この何日間か洋服…パジャマすら着ていない。今日の昼くらいまでは体が疼いていたがちょっと治まってきたみたいだ。

「ハァ~疲れた。」

 喉の調子もおかしい、当たり前か。あんなに叫んで、鳴いて……思い出したくない!
 起きたらまだ入ってたとか、入れたまま体制を変えられるとか……アーノルドはすごく嬉しそうだったけどね…。

 え?アーノルド?
今は部屋を出て執務室にしてる書斎に行ってる。そろそろ落ち着いて来たので離れても泣いて探す事もないから、領主の仕事の書類を持ってきてもらうためだ。

「只今ノエル。持ってきたけど…少ないな…。」

「ありがとー。少ない?」

 どれどれ?と見てみるとそんなに少ないかな?と思う。

「私がここ着いて5日が経ったのにこれだけしか書類が無い。ノエルが動けないからと下の者の作業も中止になってしまったのか!?」

 30枚程度しかない決裁書類にアーノルドが憤った。

「いいえ、これくらいだろうと予想してましたよ。」

「では、予め下の者の仕事をストップさせていたのか?それではいけないよノエル。」

 本気で心配してくれているらしい。自分の領地の事じゃないけどそんなに考えてくれるとは嬉しい事だと思う。

「いいえ、それも違うのアーノルド。いつか発情期が来るのはわかっていたから、爺を筆頭に何人かに仕事を割り振っておいたの。
 もう1年以上前から始めている事だよ。最終決定権は僕だけだけど、許す範囲の予算とか手順書を作っておいてそれの範囲内は自由に許可を出して良いことにしてるの。」

 その仕事を任せてる人達の中にはΩもいる。
予算等とは関係ないが現場の方ではΩでもリーダーが務まる者が今は出てきていた。

 というか、僕としては全てが領主の決裁という方が驚きだよ。確かにαは体の丈夫さから反応、決定など色々と数段格上だからそれでも大丈夫なのかもしれないけど、そんなのだから前のサムスプリング領主のような人がいると大事になったんだよ。

 場所によってはαだってΩと同等の事くらいしかできない事もある。要は適材適所なんです。
 “貴族に縁のあるΩの子を保護して~”っていう計画で連れてきた子達も見習いとして働いてもらっている。勿論、勉強メインなので週4日学校2日見習い1日休みというサイクルなんだけどね。
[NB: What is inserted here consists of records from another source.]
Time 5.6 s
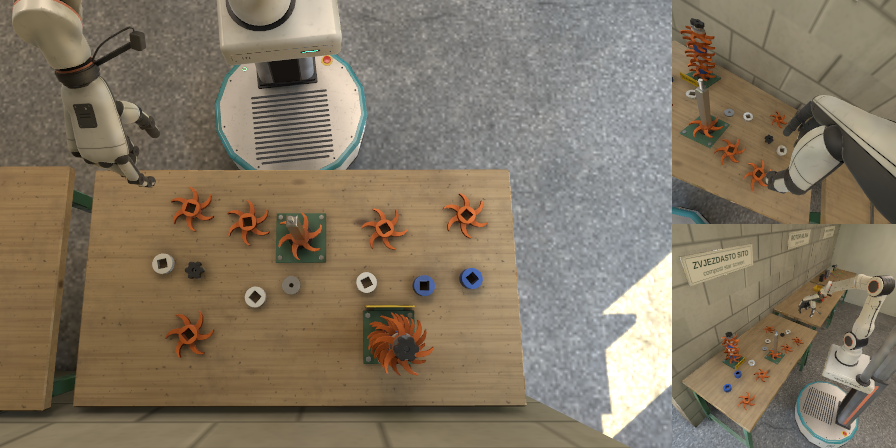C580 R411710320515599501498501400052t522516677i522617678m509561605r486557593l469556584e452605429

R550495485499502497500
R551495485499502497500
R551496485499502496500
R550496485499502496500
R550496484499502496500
「どういう事?まさか領主の責務を放棄しているのか!?」

 ……違います。

「ええと……そうじゃなくて。」こういう事と図を書いて説明した。
 僕を頂点に僕の下に5人の名前。わざとプラスでアーノルドの名前を書く。その下にさらに何人かの名前。それを見てもらい、この人は交通関係担当、この人は教育面の担当と示して行き、アーノルドを指してアドバイザーと言う。

「この中の人殆ど知ってるよね?この人達が自分の担当の書類をまとめて、僕が予め渡しておいた資料の中で収まっているか確認をするの。そして“収まってますよ~”とか“収まってないけどこの案は良いからなんとかできないかな~”とかを報告してくれるの。勿論、全然ダメなのは返して僕の所には“こういう事あったけど返したよ~”っていう報告が来るの。」

 ね?だから放棄してる訳じゃないよ。